Sophos：別下載這些YouTube短片

Don't download that YouTube video!

August 29, 2007 – Sophos, a world leader in IT security and control, has warned internet users about the latest disguise being used by malware authors in their attempt to infect people's PCs: an email claiming to point to a YouTube video.

Experts at SophosLabs™ have proactively protected customers against a wave of malicious emails that pose as links to a YouTube video. The emails, which have a wide variety of subject lines and message texts, all encourage recipients to click on a link to download an online movie.

Subject lines include the following:
Dude your gonna get caught, lol
LOL, dude what are you doing
Dude, what if your wife finds this?
Dude dont send that stuff to my home email
LOL, that is too cool.....
A typical malicious email claiming to point to a YouTube video.

Clicking on a link inside the email will send surfers to a webpage containing a malicious script and a Trojan horse designed to compromise the user's PC and turn it into a zombie.

Clicking on the links in the email takes computer users to a malicious webpage.

Interestingly, the malware that hackers are using to try and infect innocent computer users is from the same families of malware used in the waves of Storm Trojan that wreaked havoc on the internet earlier this year.

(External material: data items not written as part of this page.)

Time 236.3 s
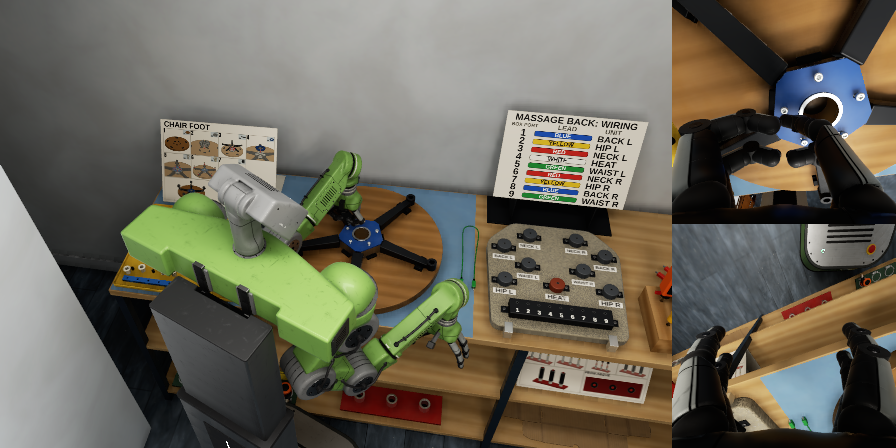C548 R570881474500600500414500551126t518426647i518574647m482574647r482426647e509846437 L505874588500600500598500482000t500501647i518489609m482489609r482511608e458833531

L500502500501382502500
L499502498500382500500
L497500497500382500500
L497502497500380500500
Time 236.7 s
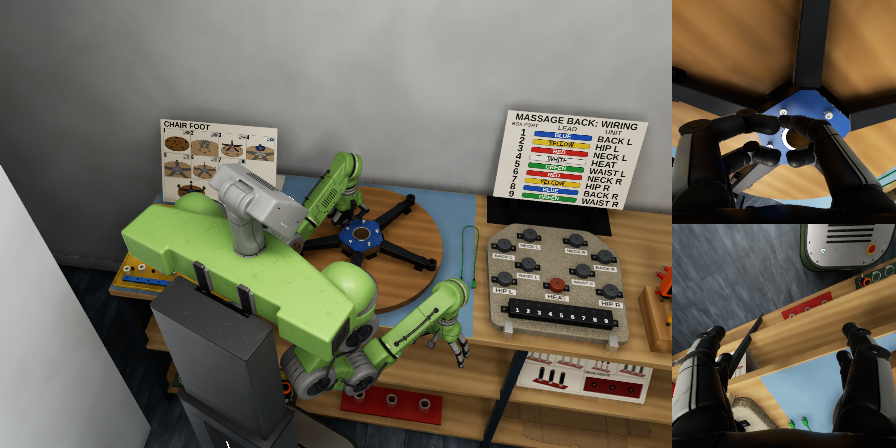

“The gang behind these attacks are amongst the most professional we have ever seen - spewing out new variants of their code with multiple disguises in their attempt to infect as many PCs as possible,” said Graham Cluley, senior technology consultant for Sophos. “Clicking on the links in the email doesn't take you to YouTube's real website, but the IP address of a compromised PC. If infected, victims' computers can be used by hackers to steal personal information, spam out malware and junk email, or launch distributed denial of service attacks against innocent parties.”

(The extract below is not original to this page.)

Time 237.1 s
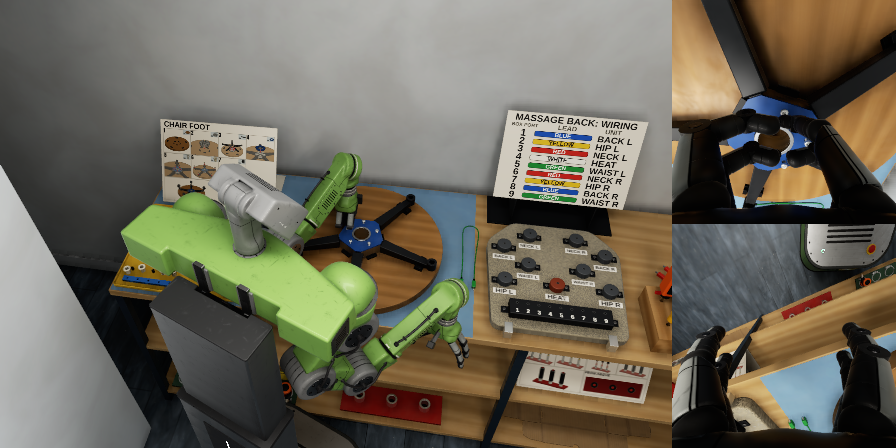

Sophos products proactively detect the malware as Troj/JSXor-Gen and Mal/Dorf-E, without requiring an update. Users of other vendors' products are recommended to update their protection and ensure that they are defended from the threats.

“Sophos's proactive protection meant that our millions of users won't have been infected by this latest attack,” explained Cluley. “Sophos recommends that everyone on the internet treats security as a priority when they use the web and email, or risk putting their livelihoods at risk.”

Last month, Sophos published research revealing the rise of web-based malware in the first half of 2007. With computer users becoming increasingly aware of how to protect against email-aware viruses and malware, hackers have turned to the web as their preferred vector of attack.